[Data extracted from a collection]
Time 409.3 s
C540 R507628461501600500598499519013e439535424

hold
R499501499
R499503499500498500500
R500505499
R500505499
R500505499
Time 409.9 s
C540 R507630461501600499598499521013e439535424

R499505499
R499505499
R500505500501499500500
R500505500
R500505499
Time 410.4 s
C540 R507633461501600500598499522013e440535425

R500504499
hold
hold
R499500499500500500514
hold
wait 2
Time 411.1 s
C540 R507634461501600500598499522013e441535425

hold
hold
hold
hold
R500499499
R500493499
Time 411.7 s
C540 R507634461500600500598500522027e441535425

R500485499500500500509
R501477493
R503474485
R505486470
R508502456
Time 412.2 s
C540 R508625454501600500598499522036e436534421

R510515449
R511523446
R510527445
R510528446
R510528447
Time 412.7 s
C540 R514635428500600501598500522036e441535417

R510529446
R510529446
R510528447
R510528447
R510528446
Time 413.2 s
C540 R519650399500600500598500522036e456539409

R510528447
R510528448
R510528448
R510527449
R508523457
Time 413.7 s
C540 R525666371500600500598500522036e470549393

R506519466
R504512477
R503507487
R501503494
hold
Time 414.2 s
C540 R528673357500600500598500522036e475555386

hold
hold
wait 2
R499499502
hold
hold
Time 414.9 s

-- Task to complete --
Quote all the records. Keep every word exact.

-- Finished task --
Time 409.3 s
C540 R507628461501600500598499519013e439535424

hold
R499501499
R499503499500498500500
R500505499
R500505499
R500505499
Time 409.9 s
C540 R507630461501600499598499521013e439535424

R499505499
R499505499
R500505500501499500500
R500505500
R500505499
Time 410.4 s
C540 R507633461501600500598499522013e440535425

R500504499
hold
hold
R499500499500500500514
hold
wait 2
Time 411.1 s
C540 R507634461501600500598499522013e441535425

hold
hold
hold
hold
R500499499
R500493499
Time 411.7 s
C540 R507634461500600500598500522027e441535425

R500485499500500500509
R501477493
R503474485
R505486470
R508502456
Time 412.2 s
C540 R508625454501600500598499522036e436534421

R510515449
R511523446
R510527445
R510528446
R510528447
Time 412.7 s
C540 R514635428500600501598500522036e441535417

R510529446
R510529446
R510528447
R510528447
R510528446
Time 413.2 s
C540 R519650399500600500598500522036e456539409

R510528447
R510528448
R510528448
R510527449
R508523457
Time 413.7 s
C540 R525666371500600500598500522036e470549393

R506519466
R504512477
R503507487
R501503494
hold
Time 414.2 s
C540 R528673357500600500598500522036e475555386

hold
hold
wait 2
R499499502
hold
hold
Time 414.9 s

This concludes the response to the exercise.